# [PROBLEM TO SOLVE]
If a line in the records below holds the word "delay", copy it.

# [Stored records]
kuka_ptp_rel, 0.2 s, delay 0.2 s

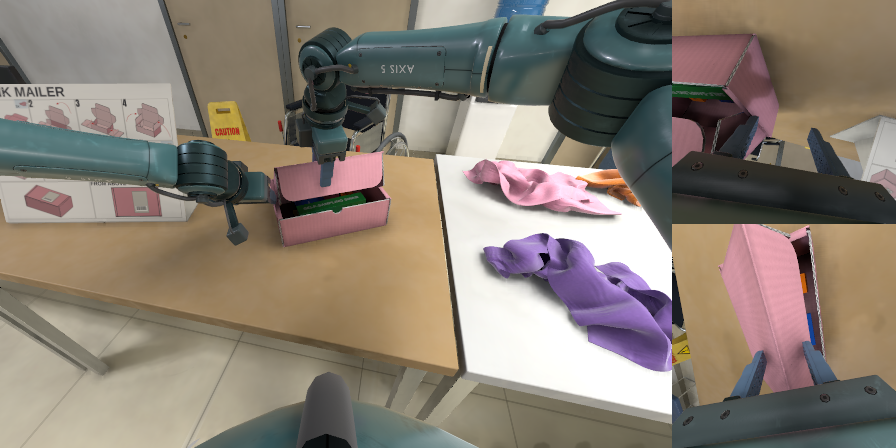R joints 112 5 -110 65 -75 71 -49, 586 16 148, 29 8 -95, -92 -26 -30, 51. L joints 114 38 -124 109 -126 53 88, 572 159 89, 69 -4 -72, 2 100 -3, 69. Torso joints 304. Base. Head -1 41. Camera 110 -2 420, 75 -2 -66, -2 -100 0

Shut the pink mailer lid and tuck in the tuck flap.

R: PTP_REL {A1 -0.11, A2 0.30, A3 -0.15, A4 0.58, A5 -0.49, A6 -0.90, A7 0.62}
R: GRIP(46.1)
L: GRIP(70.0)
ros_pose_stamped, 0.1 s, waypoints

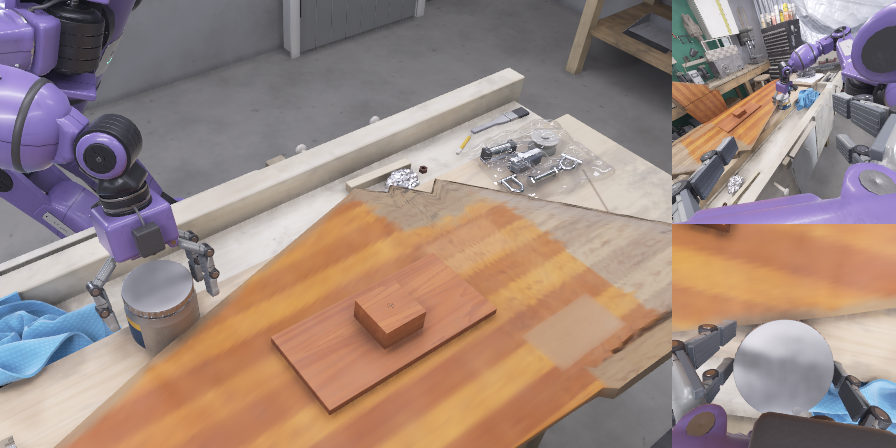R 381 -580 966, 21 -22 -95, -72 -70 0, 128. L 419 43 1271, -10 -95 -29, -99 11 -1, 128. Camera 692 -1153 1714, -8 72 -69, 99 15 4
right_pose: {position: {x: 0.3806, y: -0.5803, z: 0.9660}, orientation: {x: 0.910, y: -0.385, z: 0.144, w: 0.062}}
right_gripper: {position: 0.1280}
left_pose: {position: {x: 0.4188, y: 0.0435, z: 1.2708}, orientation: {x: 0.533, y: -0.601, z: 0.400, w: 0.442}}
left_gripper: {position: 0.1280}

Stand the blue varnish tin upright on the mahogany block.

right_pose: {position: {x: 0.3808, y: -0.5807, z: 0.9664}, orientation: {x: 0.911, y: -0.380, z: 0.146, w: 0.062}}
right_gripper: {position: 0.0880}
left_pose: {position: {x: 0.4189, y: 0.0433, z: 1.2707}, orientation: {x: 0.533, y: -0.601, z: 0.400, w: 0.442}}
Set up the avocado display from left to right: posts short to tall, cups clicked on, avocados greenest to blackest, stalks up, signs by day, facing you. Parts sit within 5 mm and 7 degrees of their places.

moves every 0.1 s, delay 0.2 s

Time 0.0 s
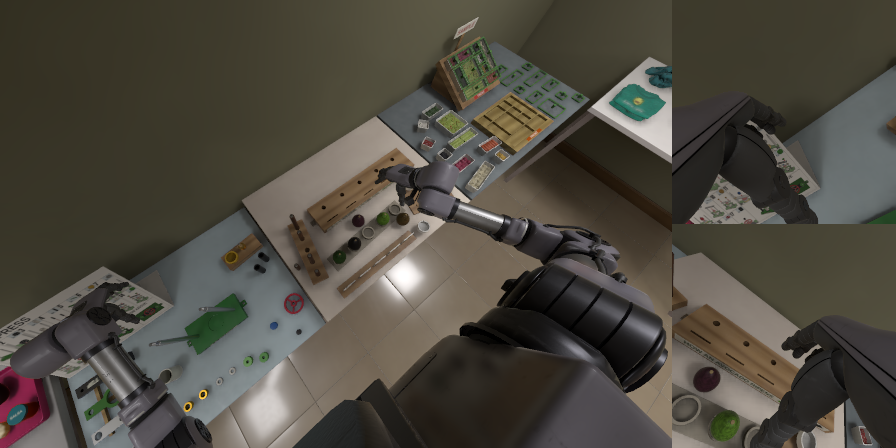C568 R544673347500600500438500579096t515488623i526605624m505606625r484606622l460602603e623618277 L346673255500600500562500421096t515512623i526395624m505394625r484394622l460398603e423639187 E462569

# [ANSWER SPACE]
kuka_ptp_rel, 0.2 s, delay 0.2 s
moves every 0.1 s, delay 0.2 s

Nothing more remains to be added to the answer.